Why do parents let their emotions take over their child's diagnosis? Because we love out children and want the best for them. I was seeing patients in the office this week and noticed a young mother and her two daughters who had been in my office frequently in the last several months. Yes, it is the season for more visits to the pediatrician but she seemed to be in the office fairly often. She was in this day with her 3 year old daughter who had complained of a “tummy” ache, and she was convinced that her daughter had appendicitis.

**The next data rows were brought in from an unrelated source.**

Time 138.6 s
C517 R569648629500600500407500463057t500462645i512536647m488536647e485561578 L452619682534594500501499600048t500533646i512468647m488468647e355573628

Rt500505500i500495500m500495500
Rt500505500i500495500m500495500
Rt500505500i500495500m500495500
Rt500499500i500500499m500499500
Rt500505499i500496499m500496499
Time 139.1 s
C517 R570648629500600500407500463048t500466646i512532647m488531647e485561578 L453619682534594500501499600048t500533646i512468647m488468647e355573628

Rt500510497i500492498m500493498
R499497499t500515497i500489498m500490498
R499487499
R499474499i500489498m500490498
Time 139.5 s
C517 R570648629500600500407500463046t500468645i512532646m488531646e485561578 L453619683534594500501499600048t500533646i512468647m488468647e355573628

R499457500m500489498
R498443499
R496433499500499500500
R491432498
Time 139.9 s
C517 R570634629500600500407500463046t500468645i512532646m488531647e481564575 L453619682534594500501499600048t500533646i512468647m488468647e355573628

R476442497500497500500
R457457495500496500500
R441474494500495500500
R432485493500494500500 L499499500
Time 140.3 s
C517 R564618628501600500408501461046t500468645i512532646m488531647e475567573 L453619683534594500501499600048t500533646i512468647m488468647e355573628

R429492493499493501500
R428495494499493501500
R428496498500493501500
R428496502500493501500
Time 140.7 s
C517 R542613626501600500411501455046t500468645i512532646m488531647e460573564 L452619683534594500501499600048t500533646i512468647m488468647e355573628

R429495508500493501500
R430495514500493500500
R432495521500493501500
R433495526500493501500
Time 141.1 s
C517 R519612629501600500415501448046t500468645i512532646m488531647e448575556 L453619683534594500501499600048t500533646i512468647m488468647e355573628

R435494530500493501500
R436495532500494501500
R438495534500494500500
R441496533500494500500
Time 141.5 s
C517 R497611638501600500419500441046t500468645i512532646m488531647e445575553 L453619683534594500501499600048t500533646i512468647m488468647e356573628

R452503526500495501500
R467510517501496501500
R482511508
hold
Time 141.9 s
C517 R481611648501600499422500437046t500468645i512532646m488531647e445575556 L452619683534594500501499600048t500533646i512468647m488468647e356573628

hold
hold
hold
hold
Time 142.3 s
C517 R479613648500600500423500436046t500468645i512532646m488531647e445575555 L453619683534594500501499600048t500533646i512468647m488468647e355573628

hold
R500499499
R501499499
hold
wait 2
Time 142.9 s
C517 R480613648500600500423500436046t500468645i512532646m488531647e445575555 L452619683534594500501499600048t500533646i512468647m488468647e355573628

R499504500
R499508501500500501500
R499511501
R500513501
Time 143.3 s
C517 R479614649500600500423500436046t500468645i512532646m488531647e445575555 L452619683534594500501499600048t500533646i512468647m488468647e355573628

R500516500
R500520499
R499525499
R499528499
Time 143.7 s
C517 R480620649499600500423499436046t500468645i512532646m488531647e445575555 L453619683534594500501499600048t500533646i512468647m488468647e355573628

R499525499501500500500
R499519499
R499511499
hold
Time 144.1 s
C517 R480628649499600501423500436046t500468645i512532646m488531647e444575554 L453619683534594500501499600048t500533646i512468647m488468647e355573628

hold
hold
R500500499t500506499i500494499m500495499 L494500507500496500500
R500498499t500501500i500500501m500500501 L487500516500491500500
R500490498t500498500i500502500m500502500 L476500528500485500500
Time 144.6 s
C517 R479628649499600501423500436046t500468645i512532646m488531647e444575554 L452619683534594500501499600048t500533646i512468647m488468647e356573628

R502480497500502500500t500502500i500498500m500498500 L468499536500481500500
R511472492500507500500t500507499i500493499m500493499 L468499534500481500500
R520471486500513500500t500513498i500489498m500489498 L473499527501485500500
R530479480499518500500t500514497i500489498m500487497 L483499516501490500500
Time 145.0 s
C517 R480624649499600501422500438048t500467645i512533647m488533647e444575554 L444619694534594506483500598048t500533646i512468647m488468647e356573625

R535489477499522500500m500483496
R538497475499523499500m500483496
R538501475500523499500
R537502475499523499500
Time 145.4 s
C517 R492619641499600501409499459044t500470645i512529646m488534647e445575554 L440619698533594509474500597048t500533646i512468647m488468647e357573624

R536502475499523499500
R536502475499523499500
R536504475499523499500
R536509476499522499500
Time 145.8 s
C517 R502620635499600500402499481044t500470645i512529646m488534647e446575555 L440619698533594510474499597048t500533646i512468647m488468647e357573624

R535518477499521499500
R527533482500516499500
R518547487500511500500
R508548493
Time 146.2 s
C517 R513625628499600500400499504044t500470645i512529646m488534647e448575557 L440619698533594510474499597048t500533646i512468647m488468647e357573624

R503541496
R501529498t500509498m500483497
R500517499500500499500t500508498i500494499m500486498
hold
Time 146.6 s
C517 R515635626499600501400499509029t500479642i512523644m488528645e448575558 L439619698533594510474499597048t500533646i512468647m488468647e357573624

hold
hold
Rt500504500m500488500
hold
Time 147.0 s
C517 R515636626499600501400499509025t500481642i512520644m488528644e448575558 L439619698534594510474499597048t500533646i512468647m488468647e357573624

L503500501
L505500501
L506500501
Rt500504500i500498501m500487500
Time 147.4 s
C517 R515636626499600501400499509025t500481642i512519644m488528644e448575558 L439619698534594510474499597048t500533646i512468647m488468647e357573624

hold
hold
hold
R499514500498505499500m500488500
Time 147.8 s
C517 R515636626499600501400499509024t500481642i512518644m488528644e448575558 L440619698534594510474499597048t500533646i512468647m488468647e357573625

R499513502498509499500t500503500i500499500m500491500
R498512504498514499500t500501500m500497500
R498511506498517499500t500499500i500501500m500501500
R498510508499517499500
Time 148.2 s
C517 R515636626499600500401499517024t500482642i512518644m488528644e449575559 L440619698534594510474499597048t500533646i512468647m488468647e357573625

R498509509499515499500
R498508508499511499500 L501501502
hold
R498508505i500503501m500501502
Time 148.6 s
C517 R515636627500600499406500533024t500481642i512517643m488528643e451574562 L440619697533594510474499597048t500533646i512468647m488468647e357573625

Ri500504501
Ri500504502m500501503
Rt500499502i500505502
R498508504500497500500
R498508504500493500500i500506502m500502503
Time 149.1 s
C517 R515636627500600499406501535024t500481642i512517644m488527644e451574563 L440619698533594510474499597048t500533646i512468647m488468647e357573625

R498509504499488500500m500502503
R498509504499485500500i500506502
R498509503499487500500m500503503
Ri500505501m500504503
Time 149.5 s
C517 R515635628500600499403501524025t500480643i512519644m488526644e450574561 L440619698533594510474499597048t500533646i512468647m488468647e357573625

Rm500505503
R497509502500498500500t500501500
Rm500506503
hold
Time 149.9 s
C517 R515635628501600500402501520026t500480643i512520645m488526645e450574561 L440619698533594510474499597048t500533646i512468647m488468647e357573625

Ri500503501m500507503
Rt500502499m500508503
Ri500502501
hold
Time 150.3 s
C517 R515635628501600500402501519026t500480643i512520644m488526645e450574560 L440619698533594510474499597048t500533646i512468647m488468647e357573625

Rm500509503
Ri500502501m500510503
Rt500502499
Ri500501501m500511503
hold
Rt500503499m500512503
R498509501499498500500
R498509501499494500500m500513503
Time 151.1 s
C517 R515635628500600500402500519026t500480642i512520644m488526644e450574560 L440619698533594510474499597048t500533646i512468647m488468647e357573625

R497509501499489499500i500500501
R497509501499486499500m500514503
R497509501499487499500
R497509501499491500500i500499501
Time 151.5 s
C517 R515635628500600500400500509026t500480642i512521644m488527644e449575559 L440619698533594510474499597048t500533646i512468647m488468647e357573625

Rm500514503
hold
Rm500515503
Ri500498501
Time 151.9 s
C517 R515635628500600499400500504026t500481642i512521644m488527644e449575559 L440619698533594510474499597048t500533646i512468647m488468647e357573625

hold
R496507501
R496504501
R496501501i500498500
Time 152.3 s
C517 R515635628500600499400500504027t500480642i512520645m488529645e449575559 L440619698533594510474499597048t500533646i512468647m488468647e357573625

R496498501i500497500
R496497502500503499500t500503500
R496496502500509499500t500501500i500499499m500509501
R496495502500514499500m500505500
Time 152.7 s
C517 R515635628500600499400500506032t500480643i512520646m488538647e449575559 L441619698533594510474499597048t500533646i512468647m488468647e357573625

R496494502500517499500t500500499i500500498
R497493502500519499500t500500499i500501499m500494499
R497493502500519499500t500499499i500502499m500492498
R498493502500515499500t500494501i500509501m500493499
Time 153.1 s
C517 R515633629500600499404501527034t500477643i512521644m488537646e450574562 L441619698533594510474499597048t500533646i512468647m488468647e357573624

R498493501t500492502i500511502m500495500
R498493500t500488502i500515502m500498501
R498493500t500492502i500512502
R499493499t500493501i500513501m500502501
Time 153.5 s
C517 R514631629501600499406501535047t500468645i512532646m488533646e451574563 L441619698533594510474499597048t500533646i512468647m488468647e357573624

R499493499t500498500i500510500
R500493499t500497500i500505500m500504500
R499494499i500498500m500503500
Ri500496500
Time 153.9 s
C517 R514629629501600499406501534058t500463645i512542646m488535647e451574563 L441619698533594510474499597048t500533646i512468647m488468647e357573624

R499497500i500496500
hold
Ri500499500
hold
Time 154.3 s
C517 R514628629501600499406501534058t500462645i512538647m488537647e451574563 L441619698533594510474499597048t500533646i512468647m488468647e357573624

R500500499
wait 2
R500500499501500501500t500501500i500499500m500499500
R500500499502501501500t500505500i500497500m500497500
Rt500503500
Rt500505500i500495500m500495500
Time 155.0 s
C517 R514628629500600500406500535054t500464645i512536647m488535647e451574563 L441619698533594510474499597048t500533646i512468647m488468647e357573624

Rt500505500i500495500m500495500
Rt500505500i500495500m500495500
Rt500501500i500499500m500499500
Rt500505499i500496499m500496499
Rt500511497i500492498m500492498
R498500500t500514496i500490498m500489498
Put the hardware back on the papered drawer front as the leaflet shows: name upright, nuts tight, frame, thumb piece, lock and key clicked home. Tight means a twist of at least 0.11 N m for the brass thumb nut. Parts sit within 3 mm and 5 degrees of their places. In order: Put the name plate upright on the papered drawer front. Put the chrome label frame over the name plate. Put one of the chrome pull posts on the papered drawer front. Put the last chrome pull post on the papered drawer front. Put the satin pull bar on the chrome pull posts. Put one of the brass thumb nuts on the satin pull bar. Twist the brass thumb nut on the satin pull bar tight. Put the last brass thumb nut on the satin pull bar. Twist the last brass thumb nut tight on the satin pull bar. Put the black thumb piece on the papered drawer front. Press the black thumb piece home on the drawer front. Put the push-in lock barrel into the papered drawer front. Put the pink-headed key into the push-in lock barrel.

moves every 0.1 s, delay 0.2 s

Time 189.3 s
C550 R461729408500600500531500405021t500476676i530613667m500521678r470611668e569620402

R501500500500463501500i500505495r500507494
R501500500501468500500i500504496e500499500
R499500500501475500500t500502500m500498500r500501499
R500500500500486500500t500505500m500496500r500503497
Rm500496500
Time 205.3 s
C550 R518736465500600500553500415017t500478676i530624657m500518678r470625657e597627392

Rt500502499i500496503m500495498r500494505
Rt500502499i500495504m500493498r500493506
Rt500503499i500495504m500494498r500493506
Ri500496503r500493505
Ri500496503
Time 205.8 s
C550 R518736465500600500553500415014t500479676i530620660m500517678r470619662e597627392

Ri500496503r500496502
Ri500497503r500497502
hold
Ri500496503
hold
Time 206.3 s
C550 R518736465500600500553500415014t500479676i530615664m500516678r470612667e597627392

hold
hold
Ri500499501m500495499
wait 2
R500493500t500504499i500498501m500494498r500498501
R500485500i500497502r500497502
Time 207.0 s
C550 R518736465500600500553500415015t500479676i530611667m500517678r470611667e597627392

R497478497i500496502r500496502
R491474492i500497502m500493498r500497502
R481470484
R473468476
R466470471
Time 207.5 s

Here’s the scene: 3 year old little girl with long hair and a bright smile prancing around the exam room in her leggings and UGG boots as if she is a rock star! This (supposedly) sick little girl is putting on quite a show for both her 1 year old sister and her mother. She looked adorable, but not sick! While her mother and I chatted, I continued to watch her daughter out of the corner of my eye. According to her mother, the child had complained of a tummy ache earlier that day, and pointed to her side. She said she didn’t want lunch. No fever, vomiting, or diarrhea. Nevertheless, her mother was worried that her daughter might have appendicitis. She was convinced that the “tummy ache” must be something serious.
After examining this precious child, it was obvious that her “tummy ache” was not due appendicitis. So, her mother asked, “why do I always go to THE DARK SIDE”. When I asked her what that meant she said, “why does my brain always jump to the worst conclusion”. “Why am I here so often with my daughters? They have headaches that I am sure are brain tumors, or a tummy ache that must be appendicitis, or bruises that I am convinced are due to leukemia.” I don’t think it is actually a parent’s brain that takes them “to the DARK SIDE”, but rather it is the HEART!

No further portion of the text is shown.